Use of the downloaded sample fasta file :
myFastaDist <- fastreeR::fasta2dist(tempFastas, kmer = 6)
Or use the provided by fastreeR
fasta file of 48 bacterial RefSeq :
myFastaDist <- fastreeR::fasta2dist(
system.file("extdata", "samples.fasta.gz", package="fastreeR"), kmer = 6)
graphics::hist(myFastaDist, breaks = 100, main=NULL,
xlab="Distance", xlim = c(0,max(myFastaDist)))
fastreeR::dist2tree
myFastaTree <- fastreeR::dist2tree(inputDist = myFastaDist)

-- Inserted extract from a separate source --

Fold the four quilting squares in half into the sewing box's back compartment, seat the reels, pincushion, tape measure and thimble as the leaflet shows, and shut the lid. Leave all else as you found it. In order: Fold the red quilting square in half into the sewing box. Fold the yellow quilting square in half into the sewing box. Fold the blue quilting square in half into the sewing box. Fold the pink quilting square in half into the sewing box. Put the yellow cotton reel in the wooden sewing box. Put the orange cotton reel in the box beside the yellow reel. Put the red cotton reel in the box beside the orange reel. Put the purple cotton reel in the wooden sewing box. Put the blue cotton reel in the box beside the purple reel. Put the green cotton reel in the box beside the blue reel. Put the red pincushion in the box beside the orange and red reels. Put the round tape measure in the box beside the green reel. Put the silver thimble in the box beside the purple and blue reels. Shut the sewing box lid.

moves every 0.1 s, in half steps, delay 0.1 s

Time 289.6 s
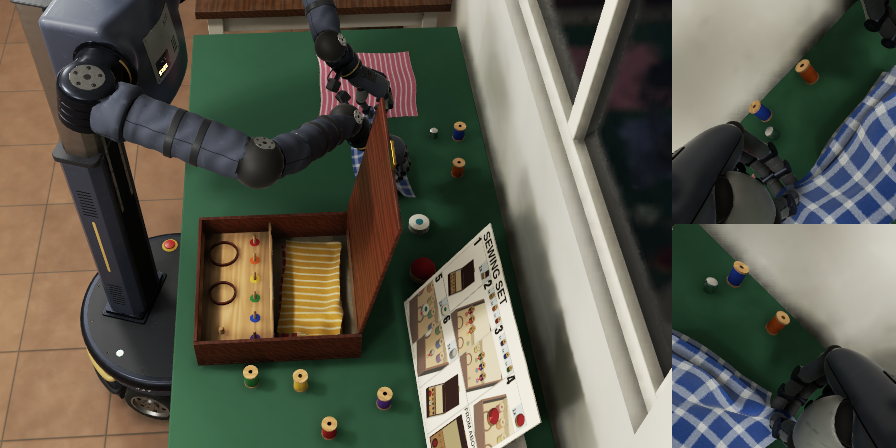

plot(ape::read.tree(text = myFastaTree), direction = "down", cex = 0.3)
ape::add.scale.bar()
ape::axisPhylo(side = 2)
stats::hclust
myFastaTreeStats <- stats::hclust(myFastaDist)
plot(myFastaTreeStats, ann = FALSE, cex = 0.3)
utils::sessionInfo()
#> R version 4.2.0 RC (2022-04-19 r82224)
#> Platform: x86_64-pc-linux-gnu (64-bit)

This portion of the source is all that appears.